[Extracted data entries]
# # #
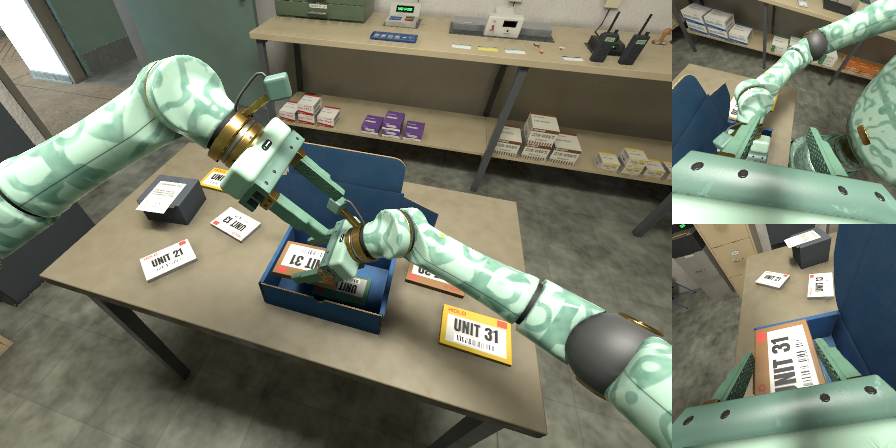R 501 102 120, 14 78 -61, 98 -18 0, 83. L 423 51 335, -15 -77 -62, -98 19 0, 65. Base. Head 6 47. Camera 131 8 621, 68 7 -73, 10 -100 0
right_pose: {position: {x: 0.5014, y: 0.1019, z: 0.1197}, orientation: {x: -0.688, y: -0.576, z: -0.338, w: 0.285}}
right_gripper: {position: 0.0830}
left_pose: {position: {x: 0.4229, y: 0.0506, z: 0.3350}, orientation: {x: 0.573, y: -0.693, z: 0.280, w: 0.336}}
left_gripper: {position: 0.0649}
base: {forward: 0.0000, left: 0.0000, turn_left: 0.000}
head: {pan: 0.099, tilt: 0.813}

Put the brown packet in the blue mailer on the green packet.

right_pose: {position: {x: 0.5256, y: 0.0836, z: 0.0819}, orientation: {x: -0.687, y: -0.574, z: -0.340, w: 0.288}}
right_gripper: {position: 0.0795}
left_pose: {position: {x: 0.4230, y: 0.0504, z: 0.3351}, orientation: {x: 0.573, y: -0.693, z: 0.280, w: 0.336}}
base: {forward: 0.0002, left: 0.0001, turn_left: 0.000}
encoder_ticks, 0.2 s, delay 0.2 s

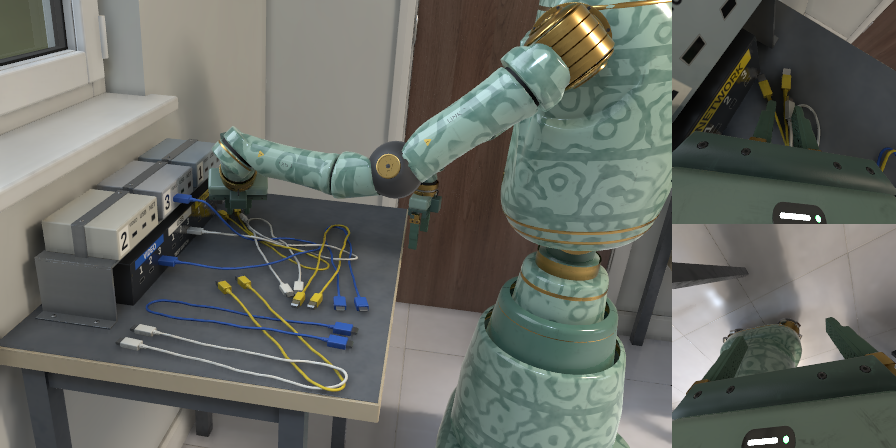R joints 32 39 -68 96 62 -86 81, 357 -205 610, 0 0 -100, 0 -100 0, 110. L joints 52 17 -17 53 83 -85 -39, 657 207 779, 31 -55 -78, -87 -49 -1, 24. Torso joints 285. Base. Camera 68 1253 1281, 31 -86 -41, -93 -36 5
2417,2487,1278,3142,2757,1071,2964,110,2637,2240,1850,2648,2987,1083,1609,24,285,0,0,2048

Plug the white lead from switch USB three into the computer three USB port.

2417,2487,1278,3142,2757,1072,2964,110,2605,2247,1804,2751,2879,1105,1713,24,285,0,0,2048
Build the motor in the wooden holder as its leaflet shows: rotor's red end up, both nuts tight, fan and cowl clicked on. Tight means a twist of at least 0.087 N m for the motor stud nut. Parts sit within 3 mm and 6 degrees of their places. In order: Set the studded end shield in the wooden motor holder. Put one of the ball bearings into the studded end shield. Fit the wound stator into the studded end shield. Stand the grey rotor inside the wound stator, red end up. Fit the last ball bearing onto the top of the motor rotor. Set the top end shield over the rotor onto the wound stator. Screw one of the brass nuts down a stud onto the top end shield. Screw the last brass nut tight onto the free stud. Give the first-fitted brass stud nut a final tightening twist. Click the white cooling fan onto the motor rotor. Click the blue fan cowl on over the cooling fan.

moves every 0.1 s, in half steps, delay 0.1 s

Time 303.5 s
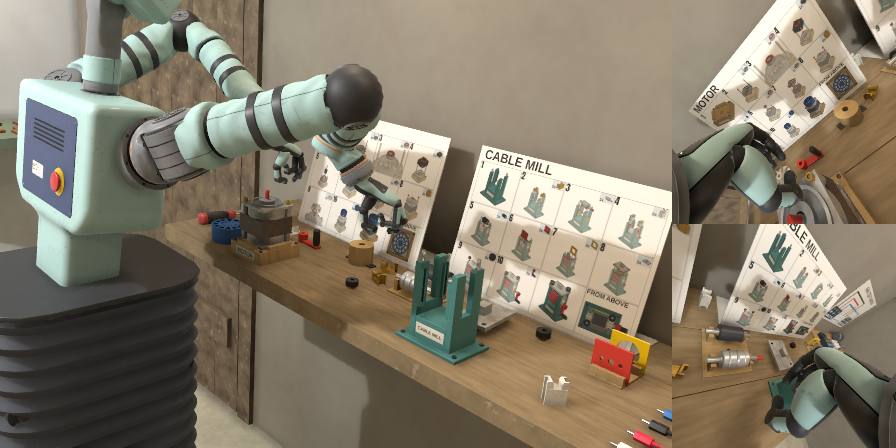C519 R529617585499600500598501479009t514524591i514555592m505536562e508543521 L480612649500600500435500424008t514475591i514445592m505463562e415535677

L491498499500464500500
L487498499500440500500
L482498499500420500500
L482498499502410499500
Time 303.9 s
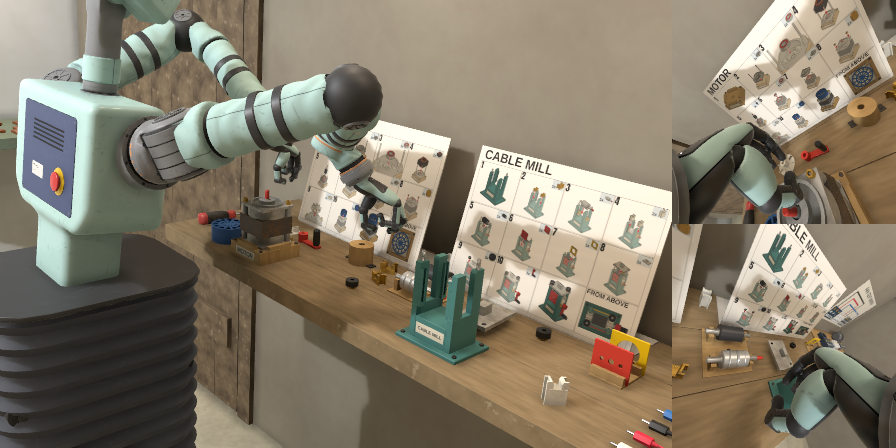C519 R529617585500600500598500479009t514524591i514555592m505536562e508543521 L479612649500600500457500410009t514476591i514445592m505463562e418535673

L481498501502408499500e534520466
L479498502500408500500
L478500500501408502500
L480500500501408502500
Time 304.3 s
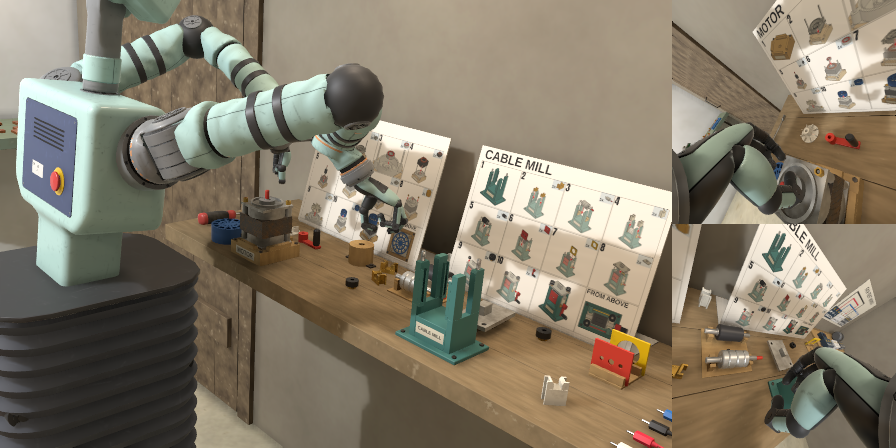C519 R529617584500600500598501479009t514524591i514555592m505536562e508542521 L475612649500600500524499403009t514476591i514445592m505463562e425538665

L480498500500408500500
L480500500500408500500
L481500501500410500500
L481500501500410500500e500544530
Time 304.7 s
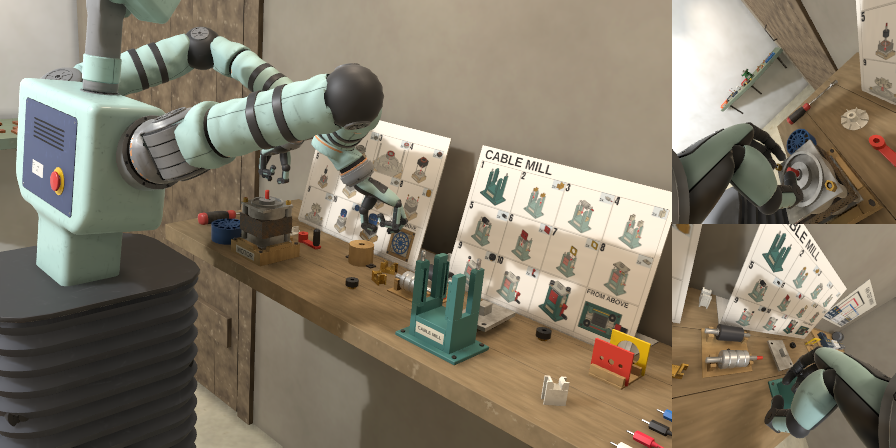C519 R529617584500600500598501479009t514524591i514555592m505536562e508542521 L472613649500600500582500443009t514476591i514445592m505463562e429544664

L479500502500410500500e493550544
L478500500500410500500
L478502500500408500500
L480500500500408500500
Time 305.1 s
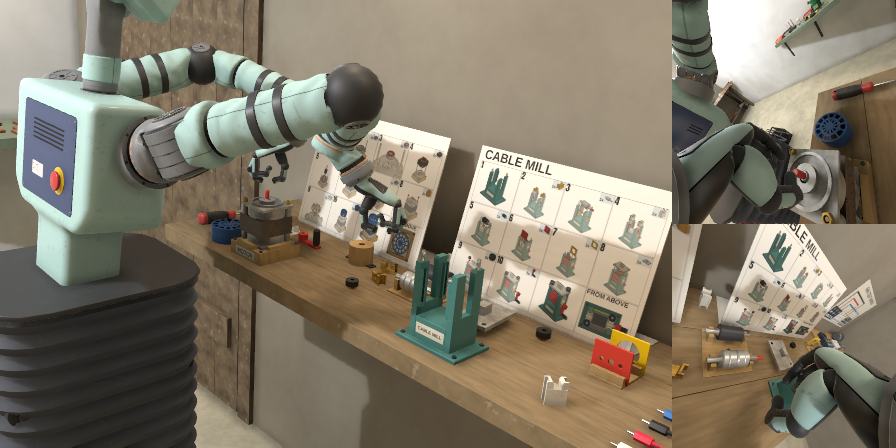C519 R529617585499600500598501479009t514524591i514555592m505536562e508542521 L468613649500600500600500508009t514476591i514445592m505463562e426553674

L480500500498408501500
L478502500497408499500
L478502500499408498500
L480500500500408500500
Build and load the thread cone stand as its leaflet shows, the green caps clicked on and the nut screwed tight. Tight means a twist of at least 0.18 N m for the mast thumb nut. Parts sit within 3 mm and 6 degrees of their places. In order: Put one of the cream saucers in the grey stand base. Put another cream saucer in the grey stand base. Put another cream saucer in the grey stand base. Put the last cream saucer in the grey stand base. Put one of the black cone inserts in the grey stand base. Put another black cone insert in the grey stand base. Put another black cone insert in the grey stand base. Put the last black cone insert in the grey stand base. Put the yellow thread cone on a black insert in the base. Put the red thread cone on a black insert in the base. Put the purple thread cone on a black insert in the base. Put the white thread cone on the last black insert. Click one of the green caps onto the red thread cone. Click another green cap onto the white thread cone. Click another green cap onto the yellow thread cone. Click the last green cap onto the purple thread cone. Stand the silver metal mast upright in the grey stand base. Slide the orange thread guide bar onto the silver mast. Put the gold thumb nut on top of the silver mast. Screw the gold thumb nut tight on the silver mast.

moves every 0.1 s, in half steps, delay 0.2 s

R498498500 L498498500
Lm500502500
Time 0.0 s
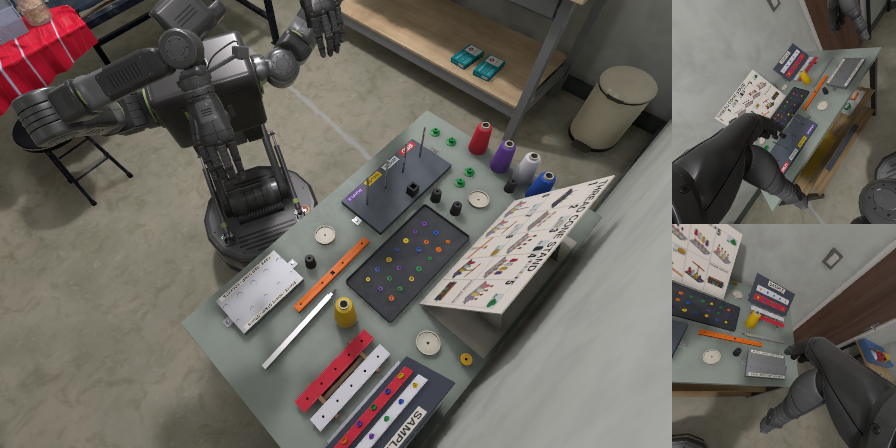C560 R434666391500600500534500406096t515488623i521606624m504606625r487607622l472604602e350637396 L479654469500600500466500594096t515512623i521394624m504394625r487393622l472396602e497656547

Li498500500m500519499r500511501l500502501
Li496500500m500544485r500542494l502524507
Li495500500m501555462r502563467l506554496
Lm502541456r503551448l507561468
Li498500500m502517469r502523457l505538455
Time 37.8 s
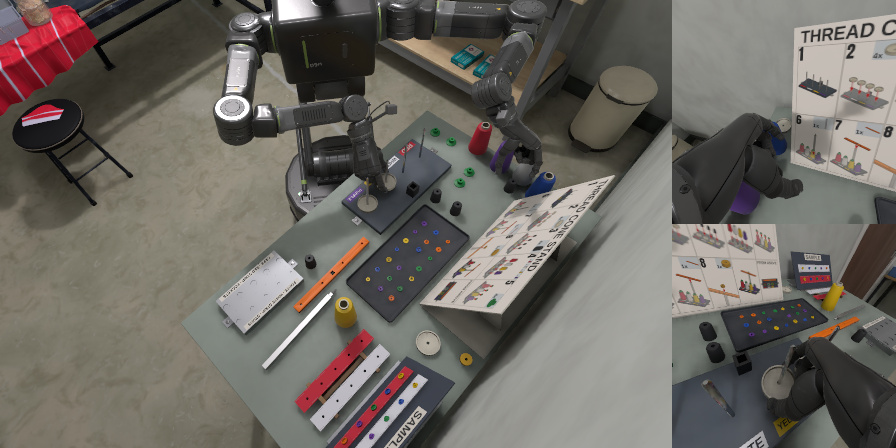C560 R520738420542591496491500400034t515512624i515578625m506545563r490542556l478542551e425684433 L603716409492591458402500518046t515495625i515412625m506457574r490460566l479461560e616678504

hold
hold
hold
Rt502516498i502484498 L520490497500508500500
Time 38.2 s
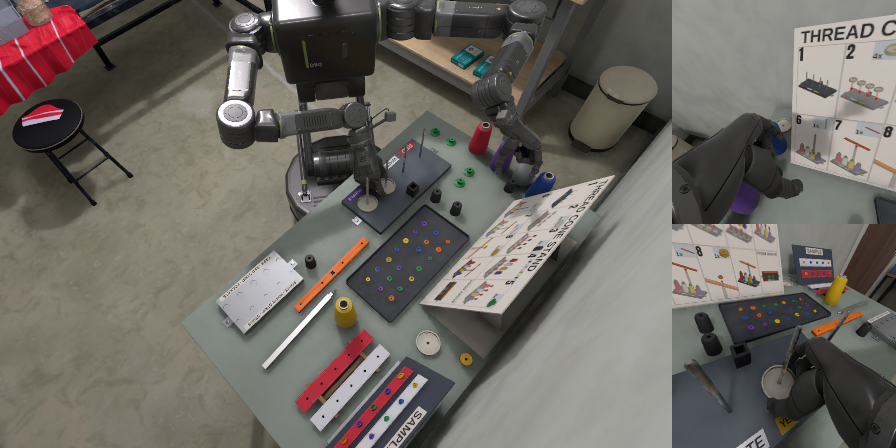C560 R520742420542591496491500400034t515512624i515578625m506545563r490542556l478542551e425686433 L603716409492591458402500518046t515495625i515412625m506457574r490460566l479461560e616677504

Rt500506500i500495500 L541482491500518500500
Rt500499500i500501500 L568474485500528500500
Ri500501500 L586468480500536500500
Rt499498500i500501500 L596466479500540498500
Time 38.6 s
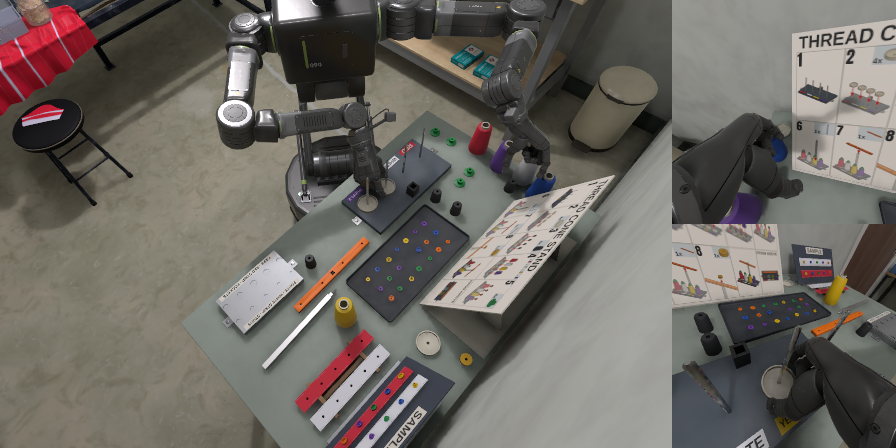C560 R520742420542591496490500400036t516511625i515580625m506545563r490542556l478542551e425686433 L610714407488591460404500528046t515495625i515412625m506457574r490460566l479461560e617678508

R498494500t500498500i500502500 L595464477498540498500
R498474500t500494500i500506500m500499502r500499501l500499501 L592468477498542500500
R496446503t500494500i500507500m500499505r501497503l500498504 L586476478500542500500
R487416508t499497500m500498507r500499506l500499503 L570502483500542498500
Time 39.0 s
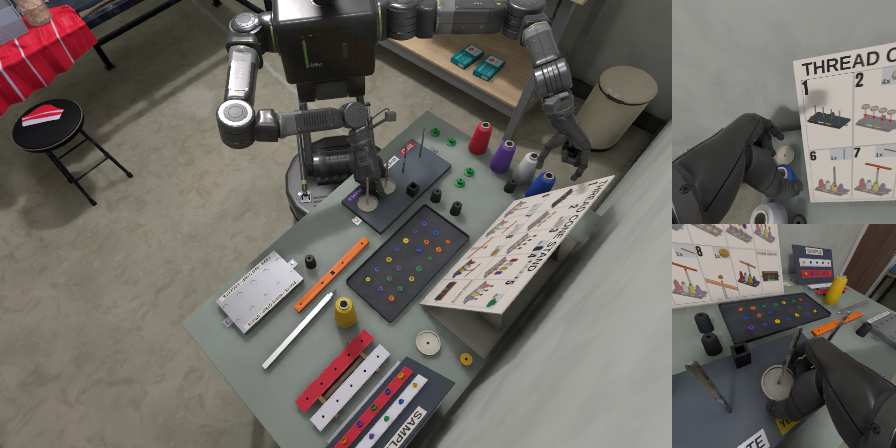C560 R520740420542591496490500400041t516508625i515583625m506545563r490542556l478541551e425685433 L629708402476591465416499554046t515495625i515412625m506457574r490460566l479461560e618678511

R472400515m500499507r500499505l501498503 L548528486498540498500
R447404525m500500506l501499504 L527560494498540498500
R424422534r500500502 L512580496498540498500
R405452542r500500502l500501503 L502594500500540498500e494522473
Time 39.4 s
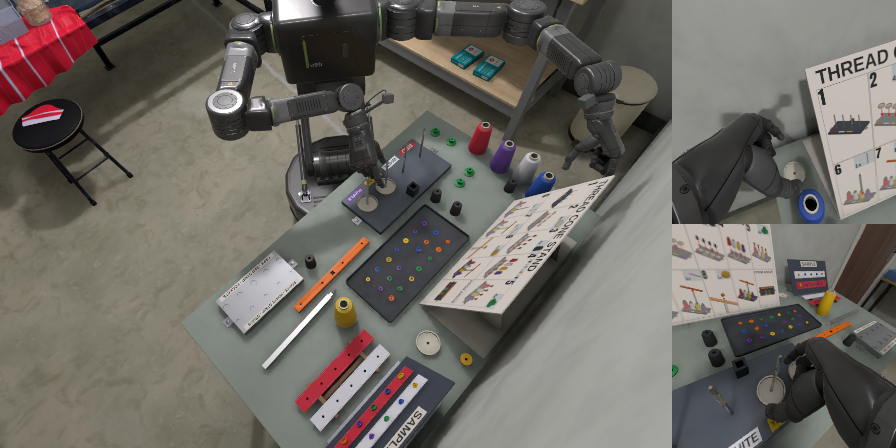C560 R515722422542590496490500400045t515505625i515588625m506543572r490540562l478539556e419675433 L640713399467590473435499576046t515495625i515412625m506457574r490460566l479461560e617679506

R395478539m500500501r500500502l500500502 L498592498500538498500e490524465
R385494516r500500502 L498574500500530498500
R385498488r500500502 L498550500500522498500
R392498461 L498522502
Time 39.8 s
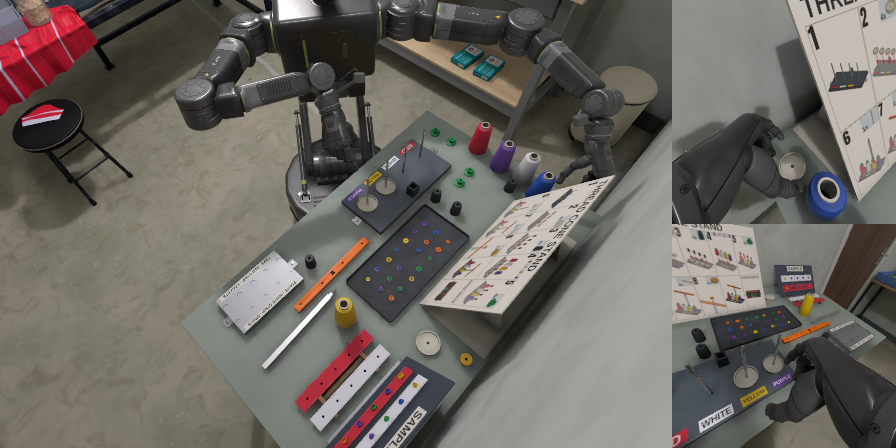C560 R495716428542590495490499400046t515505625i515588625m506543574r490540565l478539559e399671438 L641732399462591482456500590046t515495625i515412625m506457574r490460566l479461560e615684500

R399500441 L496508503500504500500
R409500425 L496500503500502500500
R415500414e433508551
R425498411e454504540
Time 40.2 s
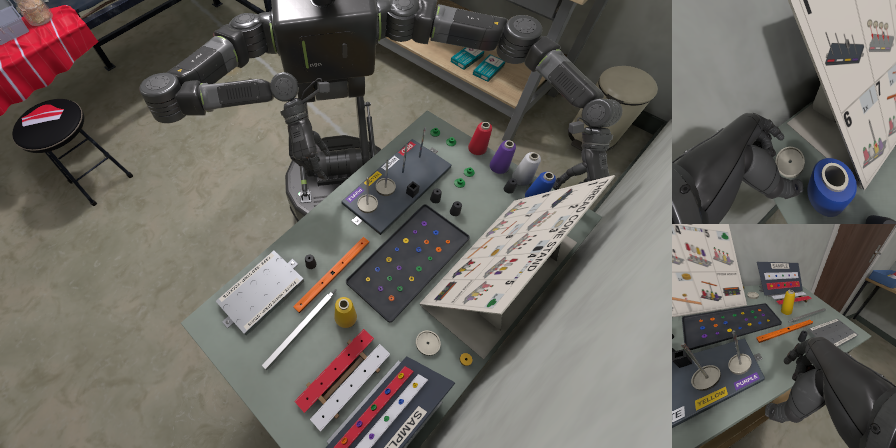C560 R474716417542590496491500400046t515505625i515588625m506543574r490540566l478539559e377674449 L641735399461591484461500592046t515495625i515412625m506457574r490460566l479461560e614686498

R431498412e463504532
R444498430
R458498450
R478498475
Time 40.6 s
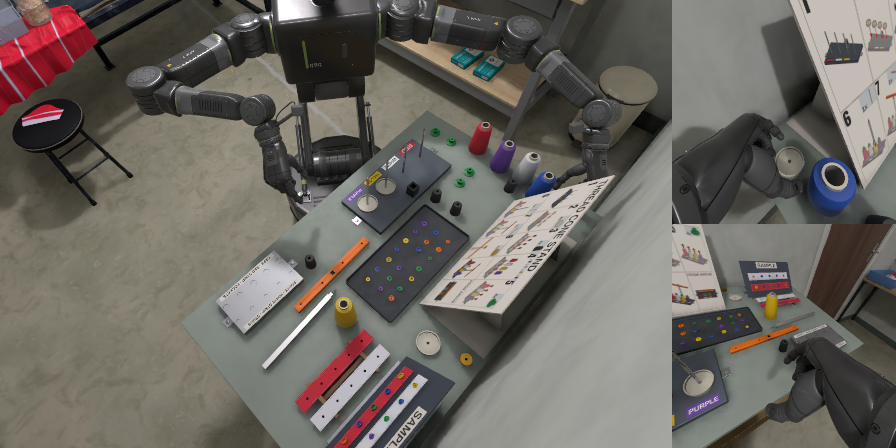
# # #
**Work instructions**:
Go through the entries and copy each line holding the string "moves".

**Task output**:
moves every 0.1 s, in half steps, delay 0.1 s
moves every 0.1 s, in half steps, delay 0.2 s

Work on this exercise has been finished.